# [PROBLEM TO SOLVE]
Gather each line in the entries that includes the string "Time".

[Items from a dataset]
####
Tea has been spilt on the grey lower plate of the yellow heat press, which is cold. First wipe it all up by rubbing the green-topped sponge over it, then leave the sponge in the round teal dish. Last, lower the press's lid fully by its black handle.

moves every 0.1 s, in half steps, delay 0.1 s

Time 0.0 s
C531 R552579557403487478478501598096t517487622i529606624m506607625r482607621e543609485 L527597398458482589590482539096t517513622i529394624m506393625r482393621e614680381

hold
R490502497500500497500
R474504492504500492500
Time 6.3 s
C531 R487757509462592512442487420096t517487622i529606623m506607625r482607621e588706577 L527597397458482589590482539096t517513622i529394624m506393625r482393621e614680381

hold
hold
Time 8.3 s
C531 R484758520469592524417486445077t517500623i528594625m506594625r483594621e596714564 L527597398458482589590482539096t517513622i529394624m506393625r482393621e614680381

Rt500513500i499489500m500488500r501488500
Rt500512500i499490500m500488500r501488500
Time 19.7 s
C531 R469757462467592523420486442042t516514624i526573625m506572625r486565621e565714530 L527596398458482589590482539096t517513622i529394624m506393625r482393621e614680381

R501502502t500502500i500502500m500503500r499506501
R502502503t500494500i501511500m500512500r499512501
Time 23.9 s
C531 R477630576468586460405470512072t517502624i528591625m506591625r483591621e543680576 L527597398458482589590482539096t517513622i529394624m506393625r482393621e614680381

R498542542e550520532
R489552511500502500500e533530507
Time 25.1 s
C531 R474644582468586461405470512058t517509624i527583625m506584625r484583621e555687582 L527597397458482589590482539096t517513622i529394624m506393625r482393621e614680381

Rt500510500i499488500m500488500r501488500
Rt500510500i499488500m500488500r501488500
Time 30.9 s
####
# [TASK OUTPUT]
Time 0.0 s
Time 6.3 s
Time 8.3 s
Time 19.7 s
Time 23.9 s
Time 25.1 s
Time 30.9 s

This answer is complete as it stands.